Tsunami debris concerns regional district

  • Jul. 23, 2012 5:00 a.m.

Tsunami debris continues to be a concern for the Skeena-Queen Charlotte regional district, with directors discussing the issue once again at their July meeting, held last Friday evening in Port Clements. Directors had previously voted to write to Prime Minister Stephen Harper and BC Premier Christy Clark with their concerns that the local landfill will likely not be able to deal with a large volume of debris, and about the lack of information about how local governments are supposed to deal with this issue. Ms Clark has now replied, saying that directors would soon be hearing from Environment Minister Terry Lake. By the time Ms Clark’s letter was received at the regional district office in Prince Rupert on July 9, Mr. Lake had come and gone to Haida Gwaii, where he toured the beaches and met with local government and Haida Nation representatives. Mr. Harper’s office also responded, thanking chair Barry Pages for his letter and saying that his comments have been sent on to Minister of Foreign Affairs John Baird. Administrator Joan Merrick told directors she continues to represent the regional district as part of a joint federal-provincial tsunami debris management committee, although the committee is still in the early stages of work on a plan.

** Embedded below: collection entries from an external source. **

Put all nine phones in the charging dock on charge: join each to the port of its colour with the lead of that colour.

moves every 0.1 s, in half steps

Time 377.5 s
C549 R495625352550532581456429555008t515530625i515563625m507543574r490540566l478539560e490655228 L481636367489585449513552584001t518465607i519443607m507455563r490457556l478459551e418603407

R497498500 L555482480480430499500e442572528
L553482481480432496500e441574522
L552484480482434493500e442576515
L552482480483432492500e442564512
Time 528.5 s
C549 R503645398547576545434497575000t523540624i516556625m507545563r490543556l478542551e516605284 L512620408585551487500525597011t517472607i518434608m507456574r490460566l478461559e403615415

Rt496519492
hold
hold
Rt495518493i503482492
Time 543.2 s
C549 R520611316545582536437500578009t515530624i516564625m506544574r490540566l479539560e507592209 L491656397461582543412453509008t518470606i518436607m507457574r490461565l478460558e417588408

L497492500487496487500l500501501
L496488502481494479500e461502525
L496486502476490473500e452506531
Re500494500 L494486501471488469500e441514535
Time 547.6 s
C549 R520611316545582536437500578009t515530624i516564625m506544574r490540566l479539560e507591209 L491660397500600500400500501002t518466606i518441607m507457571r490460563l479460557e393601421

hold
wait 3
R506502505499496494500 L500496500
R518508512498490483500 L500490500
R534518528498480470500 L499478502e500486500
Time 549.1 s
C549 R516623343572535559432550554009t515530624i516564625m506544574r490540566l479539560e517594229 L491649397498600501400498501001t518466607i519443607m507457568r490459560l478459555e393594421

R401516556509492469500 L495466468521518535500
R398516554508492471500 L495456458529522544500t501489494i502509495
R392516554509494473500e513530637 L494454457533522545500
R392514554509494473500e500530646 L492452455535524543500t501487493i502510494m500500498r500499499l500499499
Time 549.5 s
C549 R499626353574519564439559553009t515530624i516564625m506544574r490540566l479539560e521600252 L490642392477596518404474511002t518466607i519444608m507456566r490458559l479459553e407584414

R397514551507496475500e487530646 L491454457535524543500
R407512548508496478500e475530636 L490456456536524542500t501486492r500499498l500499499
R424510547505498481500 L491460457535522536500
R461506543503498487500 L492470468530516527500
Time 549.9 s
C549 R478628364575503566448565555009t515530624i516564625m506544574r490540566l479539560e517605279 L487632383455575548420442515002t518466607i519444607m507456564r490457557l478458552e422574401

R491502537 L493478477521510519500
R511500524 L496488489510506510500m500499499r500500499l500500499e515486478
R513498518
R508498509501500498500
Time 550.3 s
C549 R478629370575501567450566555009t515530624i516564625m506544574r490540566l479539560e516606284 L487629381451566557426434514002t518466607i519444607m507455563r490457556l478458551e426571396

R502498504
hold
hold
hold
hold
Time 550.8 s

Meanwhile, islanders continue to pick up debris and trash on local shorelines, and wonder what will wash up next. “I walk our beaches every couple of days and there is so much crap,” Queen Charlotte representative Ellen Cranston said. “Basically, us on Haida Gwaii – we’re cleaning it up.” Masset councillor Barry Pages, chair of the regional district, said what we’ve seen on our beaches so far could be just the beginning. “It has the potential to be a major, major issue,” he said. “There is projected to be a much bigger debris field out there.” In other news:. Directors voted to approve a park lands policy that limits the regional district’s liability when it comes to lands owned or controlled by the regional district that could be used by the public as parks. The policy clarifies that the regional district does not have funds to maintain park lands and that people use them at their own risk.. Directors voted to write a letter of support for a new type of sewage treatment that Area C director Karl Bergman is planning to install at his home in Oona River. Mr. Bergman described the new technology as an “electronic waste disposal field” that might be able to replace septic fields in remote areas, if it works.